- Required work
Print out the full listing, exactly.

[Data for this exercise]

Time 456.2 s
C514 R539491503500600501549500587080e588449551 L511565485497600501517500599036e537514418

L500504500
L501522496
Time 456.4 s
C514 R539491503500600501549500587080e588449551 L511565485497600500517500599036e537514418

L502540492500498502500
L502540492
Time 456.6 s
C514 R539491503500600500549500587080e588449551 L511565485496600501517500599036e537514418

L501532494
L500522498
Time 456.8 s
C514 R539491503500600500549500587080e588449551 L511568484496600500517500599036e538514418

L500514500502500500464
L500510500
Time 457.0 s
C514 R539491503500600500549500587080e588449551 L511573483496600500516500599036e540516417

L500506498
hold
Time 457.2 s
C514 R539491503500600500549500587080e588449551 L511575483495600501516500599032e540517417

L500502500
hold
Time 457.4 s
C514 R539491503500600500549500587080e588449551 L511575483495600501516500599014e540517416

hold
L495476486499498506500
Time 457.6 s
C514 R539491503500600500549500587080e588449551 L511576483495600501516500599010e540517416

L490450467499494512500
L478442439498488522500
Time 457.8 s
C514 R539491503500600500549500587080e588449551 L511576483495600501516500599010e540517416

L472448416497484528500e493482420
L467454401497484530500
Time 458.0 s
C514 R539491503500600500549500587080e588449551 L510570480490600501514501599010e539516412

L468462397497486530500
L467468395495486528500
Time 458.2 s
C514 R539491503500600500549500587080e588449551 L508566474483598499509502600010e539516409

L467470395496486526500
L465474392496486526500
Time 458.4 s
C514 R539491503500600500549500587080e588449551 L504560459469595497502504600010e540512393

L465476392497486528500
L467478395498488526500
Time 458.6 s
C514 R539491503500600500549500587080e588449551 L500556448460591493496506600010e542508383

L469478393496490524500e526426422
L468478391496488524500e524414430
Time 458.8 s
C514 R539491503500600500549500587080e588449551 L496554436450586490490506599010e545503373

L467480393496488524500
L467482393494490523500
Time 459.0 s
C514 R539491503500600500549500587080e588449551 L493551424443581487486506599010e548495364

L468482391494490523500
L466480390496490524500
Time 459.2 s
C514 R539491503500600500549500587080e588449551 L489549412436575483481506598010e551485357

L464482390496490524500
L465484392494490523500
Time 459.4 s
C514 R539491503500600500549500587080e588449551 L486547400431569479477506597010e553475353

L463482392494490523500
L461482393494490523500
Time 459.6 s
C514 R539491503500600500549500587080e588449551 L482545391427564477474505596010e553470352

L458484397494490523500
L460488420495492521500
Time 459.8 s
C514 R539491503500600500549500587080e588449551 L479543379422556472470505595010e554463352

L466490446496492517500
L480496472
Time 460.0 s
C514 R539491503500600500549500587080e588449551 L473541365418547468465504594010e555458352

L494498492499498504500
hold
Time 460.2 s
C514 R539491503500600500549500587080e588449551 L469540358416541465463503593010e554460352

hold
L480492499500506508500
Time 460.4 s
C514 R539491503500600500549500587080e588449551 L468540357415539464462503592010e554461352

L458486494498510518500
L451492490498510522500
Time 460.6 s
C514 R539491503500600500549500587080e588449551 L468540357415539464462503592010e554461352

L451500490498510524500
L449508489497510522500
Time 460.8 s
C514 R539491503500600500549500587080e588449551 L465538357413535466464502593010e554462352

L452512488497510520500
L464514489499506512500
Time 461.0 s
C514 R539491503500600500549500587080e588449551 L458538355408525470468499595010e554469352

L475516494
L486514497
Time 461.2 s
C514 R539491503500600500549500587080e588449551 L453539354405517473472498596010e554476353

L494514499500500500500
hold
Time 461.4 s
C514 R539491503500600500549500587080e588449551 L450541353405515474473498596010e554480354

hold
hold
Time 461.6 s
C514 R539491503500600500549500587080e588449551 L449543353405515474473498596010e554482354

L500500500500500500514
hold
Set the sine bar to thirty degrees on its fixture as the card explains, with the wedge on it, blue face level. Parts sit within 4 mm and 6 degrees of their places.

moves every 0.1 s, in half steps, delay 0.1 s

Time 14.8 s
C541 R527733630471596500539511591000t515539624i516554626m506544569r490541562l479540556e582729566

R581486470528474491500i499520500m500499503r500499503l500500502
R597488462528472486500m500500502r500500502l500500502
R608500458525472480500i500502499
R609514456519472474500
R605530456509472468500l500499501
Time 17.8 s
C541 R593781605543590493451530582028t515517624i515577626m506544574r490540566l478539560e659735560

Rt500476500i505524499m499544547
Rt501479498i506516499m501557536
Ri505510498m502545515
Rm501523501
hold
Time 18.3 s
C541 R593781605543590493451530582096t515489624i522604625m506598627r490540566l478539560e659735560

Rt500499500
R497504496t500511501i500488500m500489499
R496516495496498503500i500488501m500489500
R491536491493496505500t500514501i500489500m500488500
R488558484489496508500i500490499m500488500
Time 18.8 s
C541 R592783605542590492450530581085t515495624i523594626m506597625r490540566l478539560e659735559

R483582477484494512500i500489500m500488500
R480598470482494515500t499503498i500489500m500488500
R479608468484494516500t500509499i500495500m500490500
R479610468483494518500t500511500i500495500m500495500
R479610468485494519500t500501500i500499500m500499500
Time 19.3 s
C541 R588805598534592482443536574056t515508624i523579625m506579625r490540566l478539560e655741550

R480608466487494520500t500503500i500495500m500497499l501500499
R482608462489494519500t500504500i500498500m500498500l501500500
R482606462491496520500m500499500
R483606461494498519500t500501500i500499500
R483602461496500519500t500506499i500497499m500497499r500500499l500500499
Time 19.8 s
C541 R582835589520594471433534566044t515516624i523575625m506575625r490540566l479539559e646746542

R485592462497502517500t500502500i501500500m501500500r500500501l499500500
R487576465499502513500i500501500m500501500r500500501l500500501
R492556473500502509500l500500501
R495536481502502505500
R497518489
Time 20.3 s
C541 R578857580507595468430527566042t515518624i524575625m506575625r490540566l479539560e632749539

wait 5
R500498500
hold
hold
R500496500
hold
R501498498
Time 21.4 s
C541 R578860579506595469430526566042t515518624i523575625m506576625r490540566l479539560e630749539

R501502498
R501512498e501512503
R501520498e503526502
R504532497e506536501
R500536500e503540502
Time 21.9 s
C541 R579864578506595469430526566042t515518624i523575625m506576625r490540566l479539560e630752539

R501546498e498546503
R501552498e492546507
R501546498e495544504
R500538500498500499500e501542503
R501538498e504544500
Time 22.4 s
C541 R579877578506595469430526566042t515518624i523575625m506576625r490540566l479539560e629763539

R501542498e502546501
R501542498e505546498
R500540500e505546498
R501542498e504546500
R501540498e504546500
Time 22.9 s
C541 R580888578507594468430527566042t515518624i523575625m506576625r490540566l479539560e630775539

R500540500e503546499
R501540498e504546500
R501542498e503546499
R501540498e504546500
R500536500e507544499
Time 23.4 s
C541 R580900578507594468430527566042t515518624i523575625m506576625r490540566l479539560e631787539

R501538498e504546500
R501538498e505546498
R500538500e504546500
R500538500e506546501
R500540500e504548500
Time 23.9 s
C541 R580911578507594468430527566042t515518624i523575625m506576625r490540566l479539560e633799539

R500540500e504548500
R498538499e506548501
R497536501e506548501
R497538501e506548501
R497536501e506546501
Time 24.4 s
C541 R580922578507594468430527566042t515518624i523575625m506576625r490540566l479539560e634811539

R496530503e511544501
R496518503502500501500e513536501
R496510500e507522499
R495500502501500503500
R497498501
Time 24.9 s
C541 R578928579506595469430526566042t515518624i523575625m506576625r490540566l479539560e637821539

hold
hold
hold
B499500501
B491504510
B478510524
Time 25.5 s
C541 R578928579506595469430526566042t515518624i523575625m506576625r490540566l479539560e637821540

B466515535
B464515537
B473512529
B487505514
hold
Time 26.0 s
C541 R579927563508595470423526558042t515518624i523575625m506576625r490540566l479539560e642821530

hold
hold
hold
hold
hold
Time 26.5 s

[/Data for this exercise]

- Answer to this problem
Time 456.2 s
C514 R539491503500600501549500587080e588449551 L511565485497600501517500599036e537514418

L500504500
L501522496
Time 456.4 s
C514 R539491503500600501549500587080e588449551 L511565485497600500517500599036e537514418

L502540492500498502500
L502540492
Time 456.6 s
C514 R539491503500600500549500587080e588449551 L511565485496600501517500599036e537514418

L501532494
L500522498
Time 456.8 s
C514 R539491503500600500549500587080e588449551 L511568484496600500517500599036e538514418

L500514500502500500464
L500510500
Time 457.0 s
C514 R539491503500600500549500587080e588449551 L511573483496600500516500599036e540516417

L500506498
hold
Time 457.2 s
C514 R539491503500600500549500587080e588449551 L511575483495600501516500599032e540517417

L500502500
hold
Time 457.4 s
C514 R539491503500600500549500587080e588449551 L511575483495600501516500599014e540517416

hold
L495476486499498506500
Time 457.6 s
C514 R539491503500600500549500587080e588449551 L511576483495600501516500599010e540517416

L490450467499494512500
L478442439498488522500
Time 457.8 s
C514 R539491503500600500549500587080e588449551 L511576483495600501516500599010e540517416

L472448416497484528500e493482420
L467454401497484530500
Time 458.0 s
C514 R539491503500600500549500587080e588449551 L510570480490600501514501599010e539516412

L468462397497486530500
L467468395495486528500
Time 458.2 s
C514 R539491503500600500549500587080e588449551 L508566474483598499509502600010e539516409

L467470395496486526500
L465474392496486526500
Time 458.4 s
C514 R539491503500600500549500587080e588449551 L504560459469595497502504600010e540512393

L465476392497486528500
L467478395498488526500
Time 458.6 s
C514 R539491503500600500549500587080e588449551 L500556448460591493496506600010e542508383

L469478393496490524500e526426422
L468478391496488524500e524414430
Time 458.8 s
C514 R539491503500600500549500587080e588449551 L496554436450586490490506599010e545503373

L467480393496488524500
L467482393494490523500
Time 459.0 s
C514 R539491503500600500549500587080e588449551 L493551424443581487486506599010e548495364

L468482391494490523500
L466480390496490524500
Time 459.2 s
C514 R539491503500600500549500587080e588449551 L489549412436575483481506598010e551485357

L464482390496490524500
L465484392494490523500
Time 459.4 s
C514 R539491503500600500549500587080e588449551 L486547400431569479477506597010e553475353

L463482392494490523500
L461482393494490523500
Time 459.6 s
C514 R539491503500600500549500587080e588449551 L482545391427564477474505596010e553470352

L458484397494490523500
L460488420495492521500
Time 459.8 s
C514 R539491503500600500549500587080e588449551 L479543379422556472470505595010e554463352

L466490446496492517500
L480496472
Time 460.0 s
C514 R539491503500600500549500587080e588449551 L473541365418547468465504594010e555458352

L494498492499498504500
hold
Time 460.2 s
C514 R539491503500600500549500587080e588449551 L469540358416541465463503593010e554460352

hold
L480492499500506508500
Time 460.4 s
C514 R539491503500600500549500587080e588449551 L468540357415539464462503592010e554461352

L458486494498510518500
L451492490498510522500
Time 460.6 s
C514 R539491503500600500549500587080e588449551 L468540357415539464462503592010e554461352

L451500490498510524500
L449508489497510522500
Time 460.8 s
C514 R539491503500600500549500587080e588449551 L465538357413535466464502593010e554462352

L452512488497510520500
L464514489499506512500
Time 461.0 s
C514 R539491503500600500549500587080e588449551 L458538355408525470468499595010e554469352

L475516494
L486514497
Time 461.2 s
C514 R539491503500600500549500587080e588449551 L453539354405517473472498596010e554476353

L494514499500500500500
hold
Time 461.4 s
C514 R539491503500600500549500587080e588449551 L450541353405515474473498596010e554480354

hold
hold
Time 461.6 s
C514 R539491503500600500549500587080e588449551 L449543353405515474473498596010e554482354

L500500500500500500514
hold
Set the sine bar to thirty degrees on its fixture as the card explains, with the wedge on it, blue face level. Parts sit within 4 mm and 6 degrees of their places.

moves every 0.1 s, in half steps, delay 0.1 s

Time 14.8 s
C541 R527733630471596500539511591000t515539624i516554626m506544569r490541562l479540556e582729566

R581486470528474491500i499520500m500499503r500499503l500500502
R597488462528472486500m500500502r500500502l500500502
R608500458525472480500i500502499
R609514456519472474500
R605530456509472468500l500499501
Time 17.8 s
C541 R593781605543590493451530582028t515517624i515577626m506544574r490540566l478539560e659735560

Rt500476500i505524499m499544547
Rt501479498i506516499m501557536
Ri505510498m502545515
Rm501523501
hold
Time 18.3 s
C541 R593781605543590493451530582096t515489624i522604625m506598627r490540566l478539560e659735560

Rt500499500
R497504496t500511501i500488500m500489499
R496516495496498503500i500488501m500489500
R491536491493496505500t500514501i500489500m500488500
R488558484489496508500i500490499m500488500
Time 18.8 s
C541 R592783605542590492450530581085t515495624i523594626m506597625r490540566l478539560e659735559

R483582477484494512500i500489500m500488500
R480598470482494515500t499503498i500489500m500488500
R479608468484494516500t500509499i500495500m500490500
R479610468483494518500t500511500i500495500m500495500
R479610468485494519500t500501500i500499500m500499500
Time 19.3 s
C541 R588805598534592482443536574056t515508624i523579625m506579625r490540566l478539560e655741550

R480608466487494520500t500503500i500495500m500497499l501500499
R482608462489494519500t500504500i500498500m500498500l501500500
R482606462491496520500m500499500
R483606461494498519500t500501500i500499500
R483602461496500519500t500506499i500497499m500497499r500500499l500500499
Time 19.8 s
C541 R582835589520594471433534566044t515516624i523575625m506575625r490540566l479539559e646746542

R485592462497502517500t500502500i501500500m501500500r500500501l499500500
R487576465499502513500i500501500m500501500r500500501l500500501
R492556473500502509500l500500501
R495536481502502505500
R497518489
Time 20.3 s
C541 R578857580507595468430527566042t515518624i524575625m506575625r490540566l479539560e632749539

wait 5
R500498500
hold
hold
R500496500
hold
R501498498
Time 21.4 s
C541 R578860579506595469430526566042t515518624i523575625m506576625r490540566l479539560e630749539

R501502498
R501512498e501512503
R501520498e503526502
R504532497e506536501
R500536500e503540502
Time 21.9 s
C541 R579864578506595469430526566042t515518624i523575625m506576625r490540566l479539560e630752539

R501546498e498546503
R501552498e492546507
R501546498e495544504
R500538500498500499500e501542503
R501538498e504544500
Time 22.4 s
C541 R579877578506595469430526566042t515518624i523575625m506576625r490540566l479539560e629763539

R501542498e502546501
R501542498e505546498
R500540500e505546498
R501542498e504546500
R501540498e504546500
Time 22.9 s
C541 R580888578507594468430527566042t515518624i523575625m506576625r490540566l479539560e630775539

R500540500e503546499
R501540498e504546500
R501542498e503546499
R501540498e504546500
R500536500e507544499
Time 23.4 s
C541 R580900578507594468430527566042t515518624i523575625m506576625r490540566l479539560e631787539

R501538498e504546500
R501538498e505546498
R500538500e504546500
R500538500e506546501
R500540500e504548500
Time 23.9 s
C541 R580911578507594468430527566042t515518624i523575625m506576625r490540566l479539560e633799539

R500540500e504548500
R498538499e506548501
R497536501e506548501
R497538501e506548501
R497536501e506546501
Time 24.4 s
C541 R580922578507594468430527566042t515518624i523575625m506576625r490540566l479539560e634811539

R496530503e511544501
R496518503502500501500e513536501
R496510500e507522499
R495500502501500503500
R497498501
Time 24.9 s
C541 R578928579506595469430526566042t515518624i523575625m506576625r490540566l479539560e637821539

hold
hold
hold
B499500501
B491504510
B478510524
Time 25.5 s
C541 R578928579506595469430526566042t515518624i523575625m506576625r490540566l479539560e637821540

B466515535
B464515537
B473512529
B487505514
hold
Time 26.0 s
C541 R579927563508595470423526558042t515518624i523575625m506576625r490540566l479539560e642821530

hold
hold
hold
hold
hold
Time 26.5 s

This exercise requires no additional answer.